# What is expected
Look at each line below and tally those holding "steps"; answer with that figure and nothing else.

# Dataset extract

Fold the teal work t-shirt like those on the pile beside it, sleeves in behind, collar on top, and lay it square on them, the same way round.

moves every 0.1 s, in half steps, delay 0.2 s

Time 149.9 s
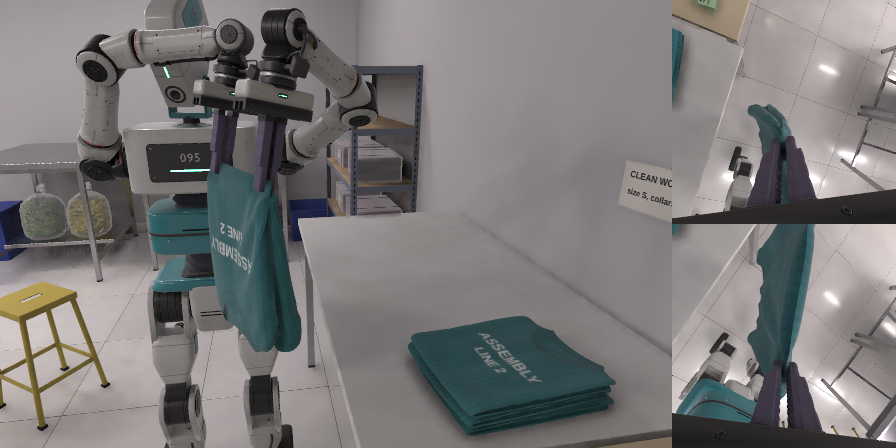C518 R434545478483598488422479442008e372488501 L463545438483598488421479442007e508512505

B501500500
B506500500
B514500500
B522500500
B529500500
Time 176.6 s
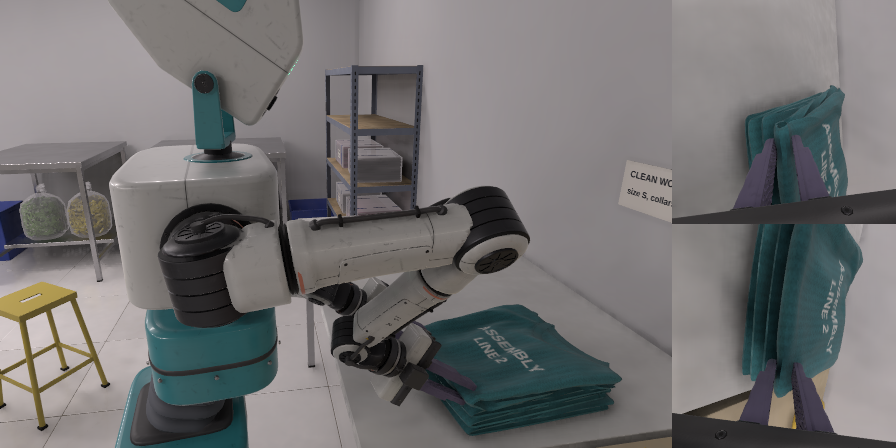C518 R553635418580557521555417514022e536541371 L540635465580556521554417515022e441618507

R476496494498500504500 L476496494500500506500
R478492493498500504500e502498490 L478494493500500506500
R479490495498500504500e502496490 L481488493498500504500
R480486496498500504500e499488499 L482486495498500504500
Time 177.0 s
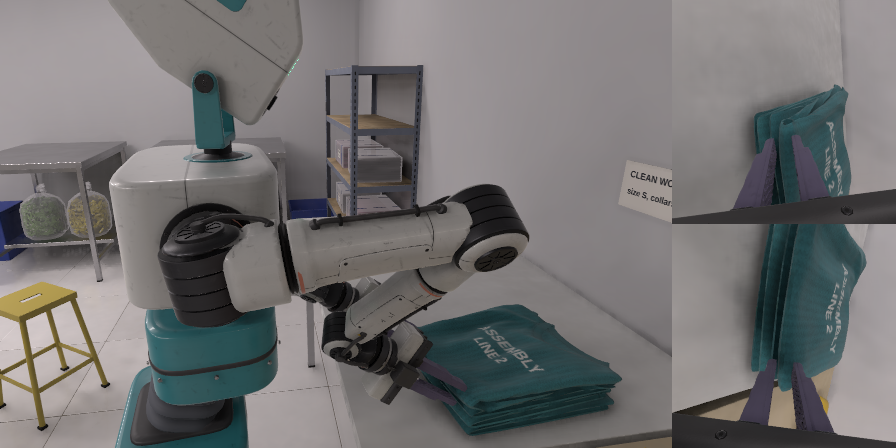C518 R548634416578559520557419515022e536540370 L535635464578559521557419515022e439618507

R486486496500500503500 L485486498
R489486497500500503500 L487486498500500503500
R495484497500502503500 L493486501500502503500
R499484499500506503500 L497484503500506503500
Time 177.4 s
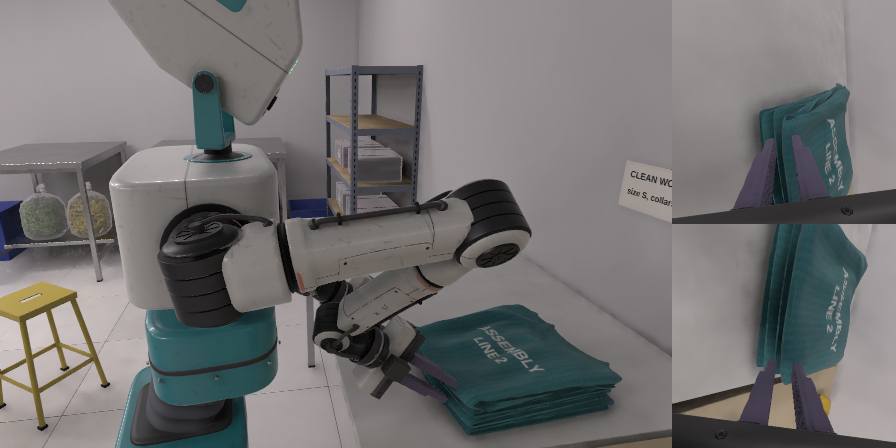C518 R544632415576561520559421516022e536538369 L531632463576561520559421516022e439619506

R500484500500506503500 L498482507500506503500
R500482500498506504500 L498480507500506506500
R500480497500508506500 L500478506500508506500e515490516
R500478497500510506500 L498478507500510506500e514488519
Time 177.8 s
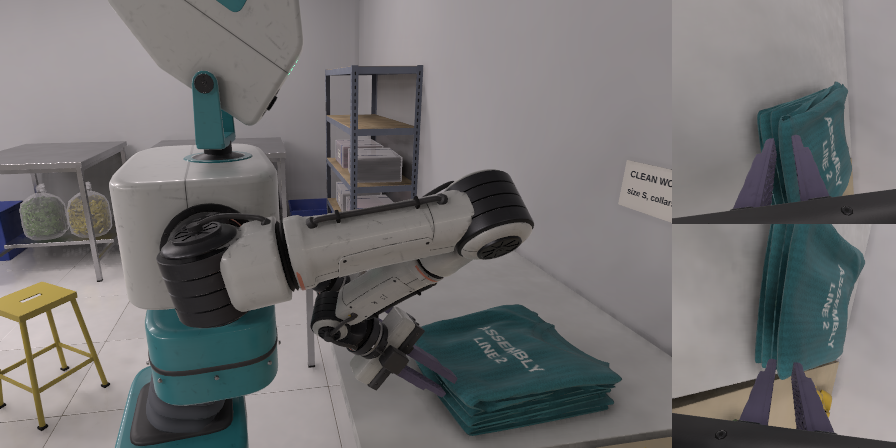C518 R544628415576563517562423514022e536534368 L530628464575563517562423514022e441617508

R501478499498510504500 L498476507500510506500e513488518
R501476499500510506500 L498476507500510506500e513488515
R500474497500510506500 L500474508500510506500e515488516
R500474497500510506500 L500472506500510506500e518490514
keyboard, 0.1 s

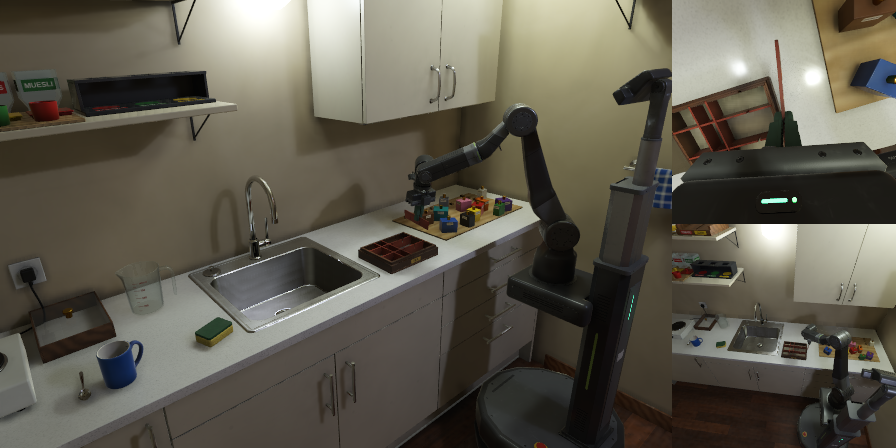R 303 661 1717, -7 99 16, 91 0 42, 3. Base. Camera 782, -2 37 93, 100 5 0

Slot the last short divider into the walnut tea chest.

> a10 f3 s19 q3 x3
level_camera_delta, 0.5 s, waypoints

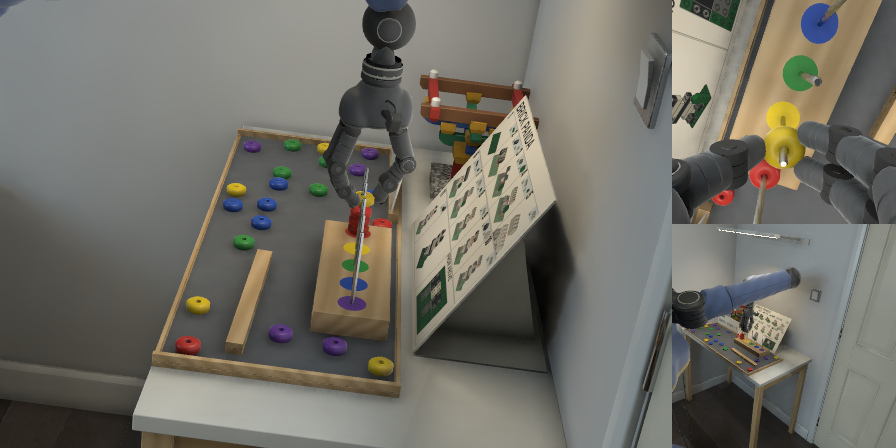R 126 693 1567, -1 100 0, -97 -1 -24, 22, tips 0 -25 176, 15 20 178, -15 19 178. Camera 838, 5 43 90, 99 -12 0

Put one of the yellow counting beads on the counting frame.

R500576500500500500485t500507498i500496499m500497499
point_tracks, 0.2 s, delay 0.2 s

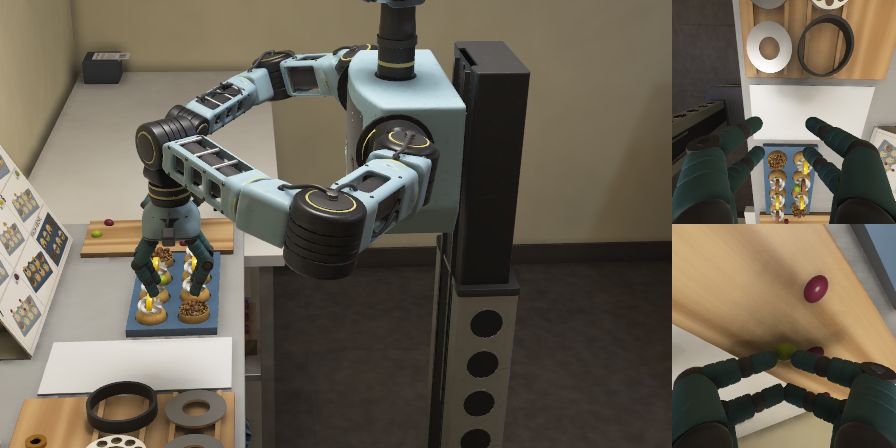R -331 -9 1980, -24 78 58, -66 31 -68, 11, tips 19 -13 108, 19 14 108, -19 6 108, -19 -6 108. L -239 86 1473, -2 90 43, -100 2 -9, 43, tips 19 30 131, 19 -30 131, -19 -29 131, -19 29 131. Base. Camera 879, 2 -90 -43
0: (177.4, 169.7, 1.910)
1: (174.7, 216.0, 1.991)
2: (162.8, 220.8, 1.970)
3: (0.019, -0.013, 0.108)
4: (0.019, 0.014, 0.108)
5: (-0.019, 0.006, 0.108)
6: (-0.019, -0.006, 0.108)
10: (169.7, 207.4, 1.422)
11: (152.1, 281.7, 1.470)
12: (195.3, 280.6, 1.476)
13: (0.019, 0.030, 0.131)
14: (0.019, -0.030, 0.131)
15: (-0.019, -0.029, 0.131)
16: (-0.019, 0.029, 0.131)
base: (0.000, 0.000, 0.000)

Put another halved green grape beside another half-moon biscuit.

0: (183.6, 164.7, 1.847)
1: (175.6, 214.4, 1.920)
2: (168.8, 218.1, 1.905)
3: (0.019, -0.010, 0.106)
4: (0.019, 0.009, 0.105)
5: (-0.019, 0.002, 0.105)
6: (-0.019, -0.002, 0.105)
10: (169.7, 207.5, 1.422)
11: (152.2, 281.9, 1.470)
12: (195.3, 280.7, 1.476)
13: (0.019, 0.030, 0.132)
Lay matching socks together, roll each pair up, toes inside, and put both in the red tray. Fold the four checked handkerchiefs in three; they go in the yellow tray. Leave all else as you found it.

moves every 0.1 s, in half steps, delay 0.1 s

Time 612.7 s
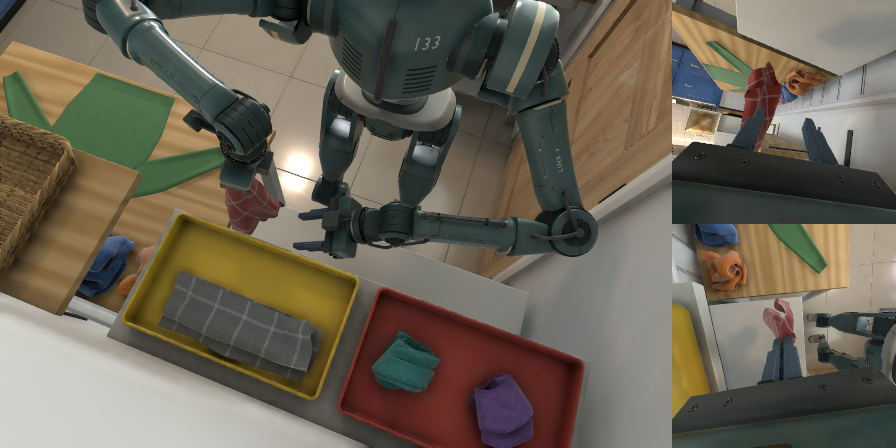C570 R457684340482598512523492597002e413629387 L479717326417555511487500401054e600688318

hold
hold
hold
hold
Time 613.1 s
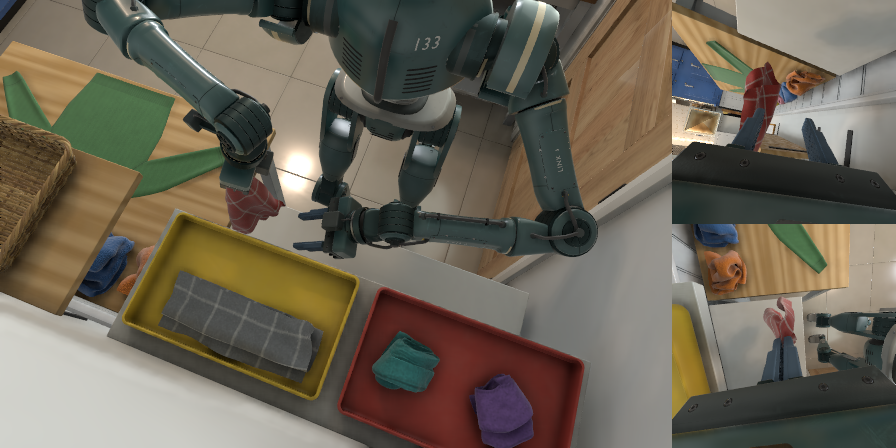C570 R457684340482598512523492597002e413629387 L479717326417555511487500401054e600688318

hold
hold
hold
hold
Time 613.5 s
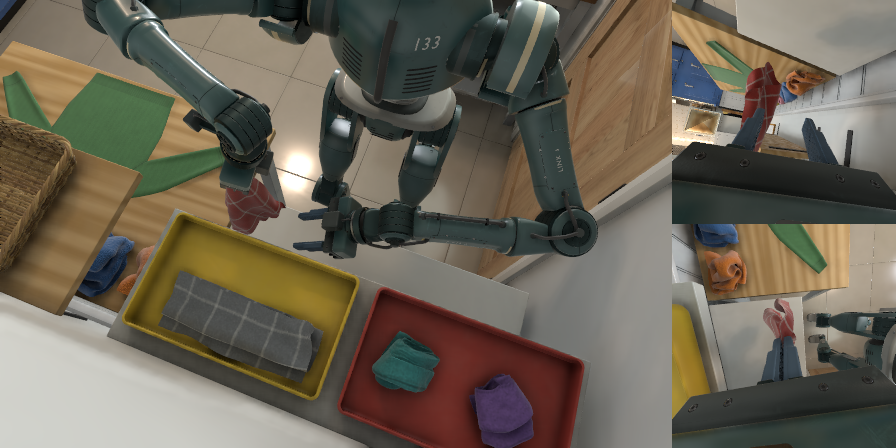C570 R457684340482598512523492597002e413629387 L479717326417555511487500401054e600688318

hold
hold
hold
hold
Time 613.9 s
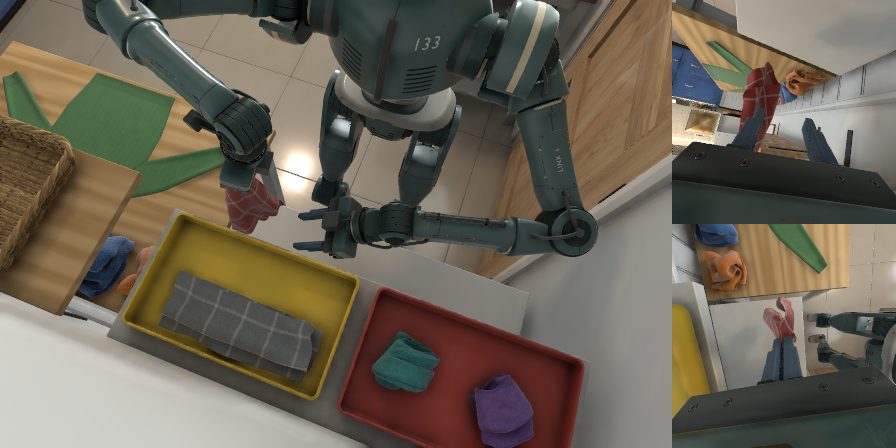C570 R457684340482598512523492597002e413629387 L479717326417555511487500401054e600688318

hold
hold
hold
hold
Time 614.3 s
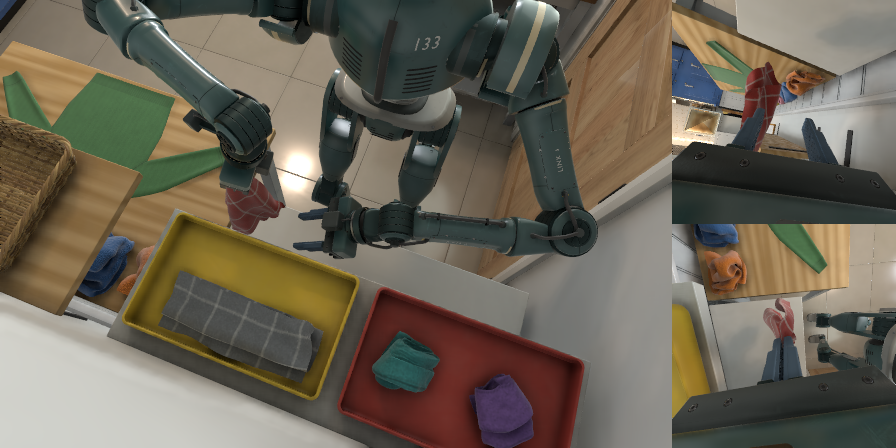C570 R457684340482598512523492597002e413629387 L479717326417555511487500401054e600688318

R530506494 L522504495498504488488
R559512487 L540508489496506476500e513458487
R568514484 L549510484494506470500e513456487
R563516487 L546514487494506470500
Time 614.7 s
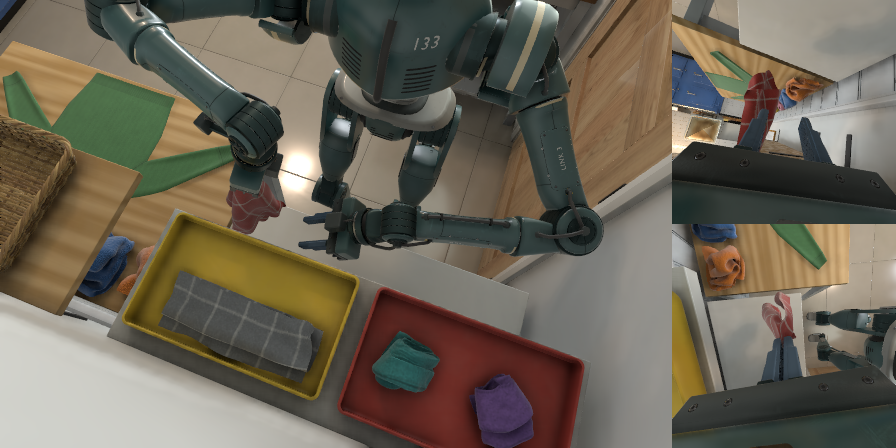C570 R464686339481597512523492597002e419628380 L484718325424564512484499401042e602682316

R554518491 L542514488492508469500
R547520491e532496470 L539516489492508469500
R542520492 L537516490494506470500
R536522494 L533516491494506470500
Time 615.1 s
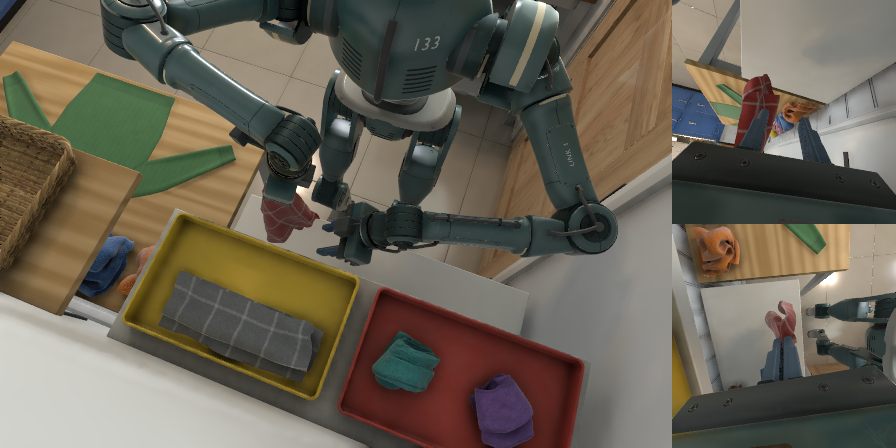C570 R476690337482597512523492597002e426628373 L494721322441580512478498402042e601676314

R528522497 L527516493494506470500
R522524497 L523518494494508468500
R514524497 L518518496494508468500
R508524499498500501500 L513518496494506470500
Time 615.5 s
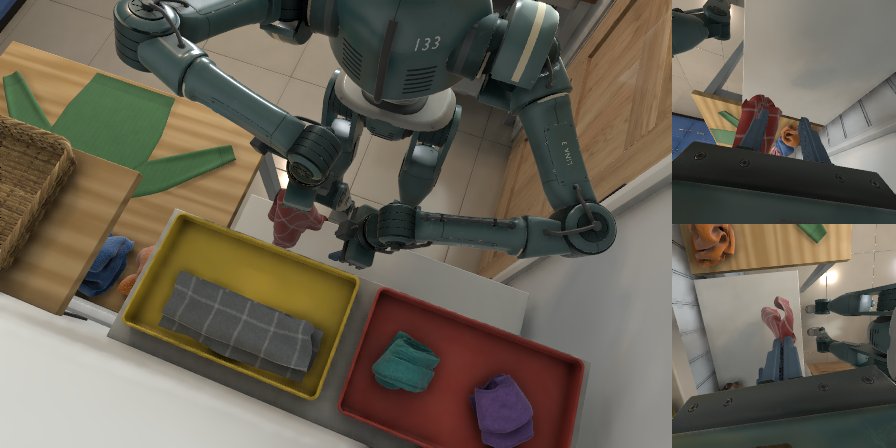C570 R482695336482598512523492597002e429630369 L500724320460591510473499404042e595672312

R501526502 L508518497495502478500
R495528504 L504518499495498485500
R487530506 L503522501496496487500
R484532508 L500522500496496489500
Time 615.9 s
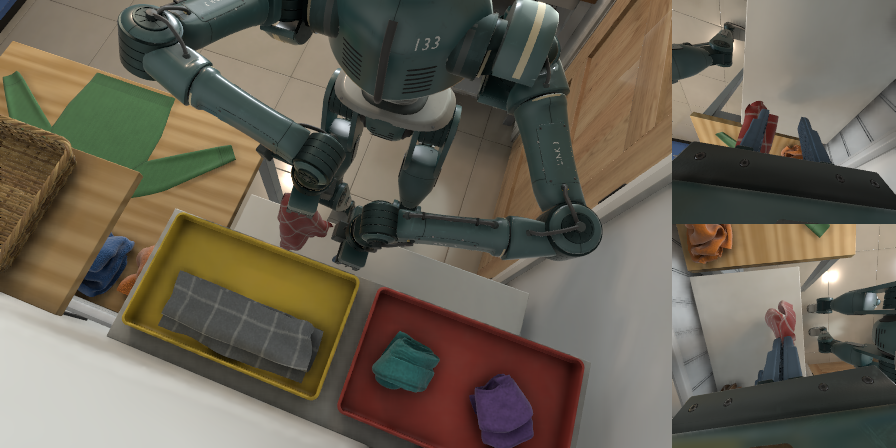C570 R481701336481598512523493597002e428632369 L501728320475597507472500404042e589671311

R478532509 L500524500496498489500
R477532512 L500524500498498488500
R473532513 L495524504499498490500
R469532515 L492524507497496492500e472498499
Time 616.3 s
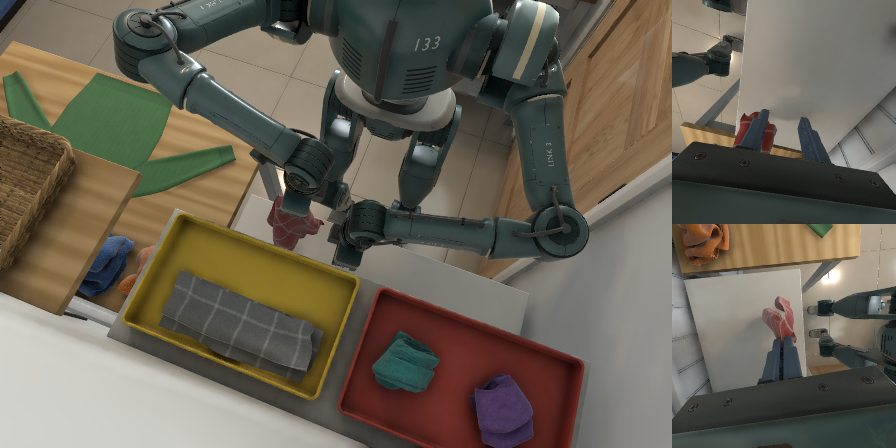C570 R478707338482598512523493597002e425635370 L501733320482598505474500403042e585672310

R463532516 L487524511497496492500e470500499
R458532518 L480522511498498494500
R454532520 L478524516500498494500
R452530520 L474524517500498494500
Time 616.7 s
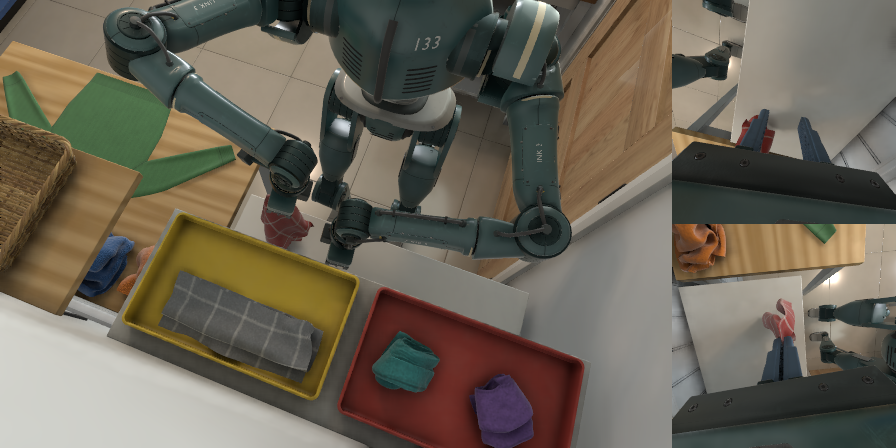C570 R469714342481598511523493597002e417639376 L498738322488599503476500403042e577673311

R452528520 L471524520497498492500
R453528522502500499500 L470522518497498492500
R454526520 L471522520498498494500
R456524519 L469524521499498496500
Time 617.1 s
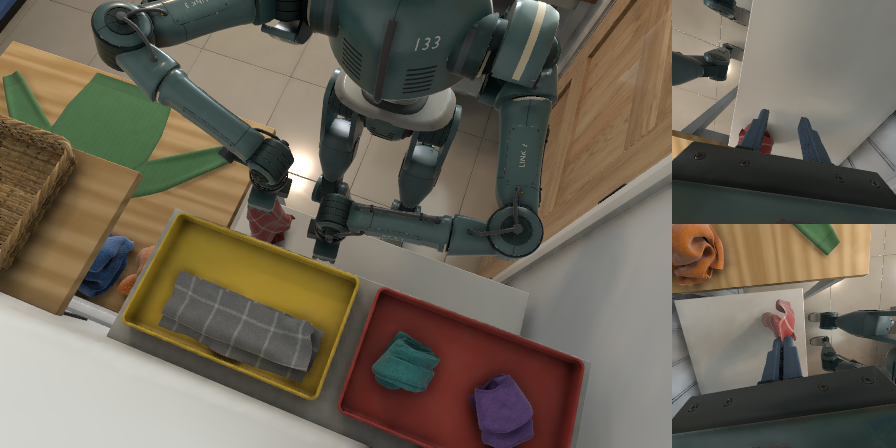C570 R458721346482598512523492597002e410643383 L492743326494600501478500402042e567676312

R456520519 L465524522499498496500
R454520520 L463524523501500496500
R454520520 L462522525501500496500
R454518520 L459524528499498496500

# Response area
2